= Coccygotomy =

Coccygotomy is a surgical procedure which was used from 1859 to treat coccydynia (coccyx pain) which has failed to respond to nonsurgical treatment. Its inventor, James Young Simpson suggested that coccydynia was the result of forced movement of the joints of the coccyx when they were injured or inflamed. Severing the tendons and ligaments attached to the coccyx might therefore reduce such movement and relieve the pain.

== Surgical procedure ==
To perform the operation a long thin tenotomy knife is inserted near the tip of the coccyx, passed along the posterior aspect of the bone, and used to divide the muscular and tendinous attachments on both sides, and all round the tip of it. Simpson described coccygotomy as simple, easy and rapid compared to the more radical measure of coccygectomy. Skene, on the other hand, described coccygectomy as an easier operation for the surgeon, and added 'The subcutaneous operation, always difficult, is nearly impossible where the bone is covered with much adipose tissue'. Simpson did not use anesthesia, but some later surgeons did. The surgeon Richard Barwell introduced a modified version of the operation which in some cases included inserting the knife a little above the tip of the sacrum, and dividing the soft parts transversely down to the bone.

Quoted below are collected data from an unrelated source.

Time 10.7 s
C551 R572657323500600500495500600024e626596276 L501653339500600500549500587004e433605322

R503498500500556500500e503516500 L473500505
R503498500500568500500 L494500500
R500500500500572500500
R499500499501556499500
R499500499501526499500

== Complications and risks ==
As with any operation under anesthetic, there are risks associated with general anesthesia itself. An additional possible complication of coccygotomy is infection at the surgical site, due to the site's proximity to the anus, which may lead to contamination by bacteria from the patient's feces, as has been found with coccygectomy.

== Success rates ==
There is little numerical information on success rates. Simpson reported that that coccygotomy was successful in almost every case, and in only a few cases did he need to follow up with coccygectomy. Barwell treated 23 patients with coccydynia, and used a modified form of coccygotomy on 17 of them, reporting that 16 were ‘quite recovered of the coccydynia’.

Use of coccygotomy was reported by many surgeons in the late 19th century and early 20th century, and has sometimes been used more recently as part of other procedures.